4) Bookings for bugs

Calum Maddock, a gardening expert at www.homehow.co.uk says that ‘a cost-effective and space-saving way to help restore the ecosystem in your local area is to build bug hotels.’ Insects, especially bees and butterflies, play a crucial role in pollination, a key process in the continuation of most plant species and food production. Bee populations are rapidly declining due to habitat loss, pollution, and the use of pesticides. Bug hotels are a simple way to protect insects. Even in urban areas with few natural outdoor spaces, rooftop beekeeping has become a popular way to make cities more eco-friendly. Also, the honey they produce can be used in local cafes and restaurants. 

5) Banquets for the birds

Like flower boxes and bug hotels, bird feeders encourage birds into your garden no matter where you live. A wide selection of foods such as seed, dried fruit, and nuts will entice a range of native bird species into your garden. Bird feeders come in different sizes and are designed to suit all environments. As a surprising benefit, birds pollinate plants and help to control garden weeds. By eating seeds of garden weeds, birds prevent them from sprouting, reducing the need for harmful chemicals to wildlife, plants and pets.

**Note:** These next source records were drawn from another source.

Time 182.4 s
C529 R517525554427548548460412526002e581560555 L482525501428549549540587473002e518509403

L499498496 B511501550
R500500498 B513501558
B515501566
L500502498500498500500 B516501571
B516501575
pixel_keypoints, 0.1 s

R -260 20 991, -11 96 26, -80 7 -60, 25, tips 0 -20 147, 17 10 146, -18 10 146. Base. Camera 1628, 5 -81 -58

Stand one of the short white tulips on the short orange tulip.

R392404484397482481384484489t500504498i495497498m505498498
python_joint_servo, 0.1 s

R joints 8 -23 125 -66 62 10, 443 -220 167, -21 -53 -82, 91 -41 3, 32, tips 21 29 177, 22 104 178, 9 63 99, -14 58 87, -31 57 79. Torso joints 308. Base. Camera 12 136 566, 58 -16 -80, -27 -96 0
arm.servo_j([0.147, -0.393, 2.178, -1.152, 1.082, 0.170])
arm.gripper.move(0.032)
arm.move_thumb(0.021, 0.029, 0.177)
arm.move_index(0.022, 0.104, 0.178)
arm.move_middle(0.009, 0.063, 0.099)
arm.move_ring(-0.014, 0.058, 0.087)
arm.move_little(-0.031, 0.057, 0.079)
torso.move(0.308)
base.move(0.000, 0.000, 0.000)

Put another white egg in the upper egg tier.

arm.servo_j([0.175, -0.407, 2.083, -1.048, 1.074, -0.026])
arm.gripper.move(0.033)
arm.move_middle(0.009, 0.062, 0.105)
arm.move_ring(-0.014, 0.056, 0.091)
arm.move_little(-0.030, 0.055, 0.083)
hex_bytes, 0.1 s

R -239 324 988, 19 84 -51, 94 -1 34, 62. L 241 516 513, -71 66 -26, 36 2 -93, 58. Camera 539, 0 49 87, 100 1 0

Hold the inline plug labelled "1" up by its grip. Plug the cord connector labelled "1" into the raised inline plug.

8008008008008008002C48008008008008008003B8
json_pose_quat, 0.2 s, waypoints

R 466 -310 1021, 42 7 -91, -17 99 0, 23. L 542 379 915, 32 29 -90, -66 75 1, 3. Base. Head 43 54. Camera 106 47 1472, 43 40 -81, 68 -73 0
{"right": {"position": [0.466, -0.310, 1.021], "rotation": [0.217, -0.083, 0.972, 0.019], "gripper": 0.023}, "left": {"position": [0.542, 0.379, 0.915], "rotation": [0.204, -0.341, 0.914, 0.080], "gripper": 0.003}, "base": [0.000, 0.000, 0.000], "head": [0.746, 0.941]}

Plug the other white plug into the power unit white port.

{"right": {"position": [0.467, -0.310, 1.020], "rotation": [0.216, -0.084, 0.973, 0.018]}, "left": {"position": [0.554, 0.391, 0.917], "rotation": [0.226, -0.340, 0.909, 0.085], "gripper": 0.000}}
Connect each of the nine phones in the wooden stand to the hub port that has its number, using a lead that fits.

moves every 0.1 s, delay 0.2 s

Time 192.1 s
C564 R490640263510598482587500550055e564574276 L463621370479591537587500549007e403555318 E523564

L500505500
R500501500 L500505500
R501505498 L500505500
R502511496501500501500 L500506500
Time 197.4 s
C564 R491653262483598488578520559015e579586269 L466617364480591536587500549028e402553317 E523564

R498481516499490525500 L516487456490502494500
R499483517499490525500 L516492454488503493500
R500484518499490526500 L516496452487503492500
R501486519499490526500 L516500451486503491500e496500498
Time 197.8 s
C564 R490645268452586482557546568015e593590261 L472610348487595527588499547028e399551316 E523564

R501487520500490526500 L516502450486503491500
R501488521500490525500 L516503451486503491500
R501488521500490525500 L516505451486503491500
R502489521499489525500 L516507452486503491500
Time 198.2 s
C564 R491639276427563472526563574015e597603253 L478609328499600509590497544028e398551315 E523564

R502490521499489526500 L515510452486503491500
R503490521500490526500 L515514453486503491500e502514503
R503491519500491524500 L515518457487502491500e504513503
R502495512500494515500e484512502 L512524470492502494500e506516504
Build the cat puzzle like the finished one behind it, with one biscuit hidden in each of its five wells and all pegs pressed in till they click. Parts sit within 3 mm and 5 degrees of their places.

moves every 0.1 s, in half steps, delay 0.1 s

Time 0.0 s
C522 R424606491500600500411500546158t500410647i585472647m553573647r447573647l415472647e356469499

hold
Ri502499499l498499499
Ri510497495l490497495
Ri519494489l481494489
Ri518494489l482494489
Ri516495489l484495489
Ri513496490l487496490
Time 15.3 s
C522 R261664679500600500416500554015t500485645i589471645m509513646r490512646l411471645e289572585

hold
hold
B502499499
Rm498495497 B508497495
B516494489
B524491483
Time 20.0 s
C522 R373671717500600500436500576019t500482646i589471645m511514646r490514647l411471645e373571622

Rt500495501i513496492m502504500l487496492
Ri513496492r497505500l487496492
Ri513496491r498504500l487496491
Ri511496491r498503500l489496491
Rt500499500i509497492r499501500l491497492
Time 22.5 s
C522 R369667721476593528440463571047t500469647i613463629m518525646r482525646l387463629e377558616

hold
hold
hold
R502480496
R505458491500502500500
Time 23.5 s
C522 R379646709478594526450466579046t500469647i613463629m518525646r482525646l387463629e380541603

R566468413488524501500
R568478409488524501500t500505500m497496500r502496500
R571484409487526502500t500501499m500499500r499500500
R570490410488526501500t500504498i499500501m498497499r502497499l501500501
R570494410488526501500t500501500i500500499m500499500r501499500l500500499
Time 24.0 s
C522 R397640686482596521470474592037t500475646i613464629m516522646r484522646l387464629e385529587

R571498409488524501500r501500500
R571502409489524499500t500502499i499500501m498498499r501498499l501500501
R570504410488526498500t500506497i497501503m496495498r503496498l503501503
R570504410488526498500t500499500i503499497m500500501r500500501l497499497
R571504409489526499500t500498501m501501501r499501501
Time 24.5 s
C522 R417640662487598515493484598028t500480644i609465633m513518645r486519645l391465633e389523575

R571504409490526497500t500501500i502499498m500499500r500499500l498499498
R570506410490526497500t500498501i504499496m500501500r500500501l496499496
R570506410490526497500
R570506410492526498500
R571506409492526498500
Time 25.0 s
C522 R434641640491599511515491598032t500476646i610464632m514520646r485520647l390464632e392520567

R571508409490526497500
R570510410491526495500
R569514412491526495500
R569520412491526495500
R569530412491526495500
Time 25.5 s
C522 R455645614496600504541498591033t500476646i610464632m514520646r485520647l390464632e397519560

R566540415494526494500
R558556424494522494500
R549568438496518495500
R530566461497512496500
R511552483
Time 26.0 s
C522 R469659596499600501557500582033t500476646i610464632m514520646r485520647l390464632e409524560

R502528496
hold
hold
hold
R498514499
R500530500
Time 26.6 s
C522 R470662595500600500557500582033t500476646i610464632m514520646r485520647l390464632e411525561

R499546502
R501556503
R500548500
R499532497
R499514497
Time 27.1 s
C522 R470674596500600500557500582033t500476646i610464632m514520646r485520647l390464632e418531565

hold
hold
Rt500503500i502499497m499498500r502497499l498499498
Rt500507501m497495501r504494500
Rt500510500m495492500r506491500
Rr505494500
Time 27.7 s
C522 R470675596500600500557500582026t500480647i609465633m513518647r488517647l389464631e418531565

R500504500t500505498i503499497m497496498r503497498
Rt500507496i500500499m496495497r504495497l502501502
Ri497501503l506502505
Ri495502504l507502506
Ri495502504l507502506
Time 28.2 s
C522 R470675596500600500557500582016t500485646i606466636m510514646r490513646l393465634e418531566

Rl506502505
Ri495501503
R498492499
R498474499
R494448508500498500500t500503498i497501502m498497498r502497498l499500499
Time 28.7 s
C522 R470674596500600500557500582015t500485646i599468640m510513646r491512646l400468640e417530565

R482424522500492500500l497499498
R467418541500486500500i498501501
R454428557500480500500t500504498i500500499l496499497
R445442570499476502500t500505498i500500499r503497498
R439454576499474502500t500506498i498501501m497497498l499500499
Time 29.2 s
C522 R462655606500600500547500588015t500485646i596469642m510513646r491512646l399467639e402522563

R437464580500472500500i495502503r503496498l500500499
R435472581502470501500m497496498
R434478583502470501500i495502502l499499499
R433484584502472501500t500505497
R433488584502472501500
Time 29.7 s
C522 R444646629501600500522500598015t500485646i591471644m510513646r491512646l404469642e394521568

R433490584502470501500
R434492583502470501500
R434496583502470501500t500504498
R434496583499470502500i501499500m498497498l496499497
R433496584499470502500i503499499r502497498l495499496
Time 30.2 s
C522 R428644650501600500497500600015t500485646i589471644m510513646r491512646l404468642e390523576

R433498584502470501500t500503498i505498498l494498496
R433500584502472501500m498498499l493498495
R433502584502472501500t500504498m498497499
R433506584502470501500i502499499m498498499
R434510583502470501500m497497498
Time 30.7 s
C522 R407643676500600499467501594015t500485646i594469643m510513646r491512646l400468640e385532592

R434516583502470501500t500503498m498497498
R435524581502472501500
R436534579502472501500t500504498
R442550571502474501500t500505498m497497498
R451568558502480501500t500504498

6) Connect with your community

Starting a conversation with your neighbors in your local community about rewilding and what could be done on a larger scale to allow nature to thrive is as important as what you do on an individual level. Small steps like creating corridors for wildlife through gardens and sharing responsibility of providing food and shelter for species help rewild local areas. 

Rewilding on a larger scale has more long-term benefits than just seeing an influx of birds and insects in your garden alone. Calum Maddock explains that ‘rewilding is an activity for both adults and children in all communities and has the potential to reduce the impact of climate change for future generations.’ A wider variety and increased number of plants nationally would reduce the amount of CO2 in the atmosphere, stimulating a reduction in the number of deaths related to air pollution. 

During the pandemic, many have actively increased time in outdoor spaces, and over the past year, there has been a rise in demand for properties with gardens. Studies also show that lockdown, and time away from nature in general, has a negative impact on mental health. As well as benefiting the natural world and the physical health of many living in areas with poor air quality, gardening and rewilding is a proven way of improving mental health. Rewilding is the way forward to a better world to live in, and a better way of living.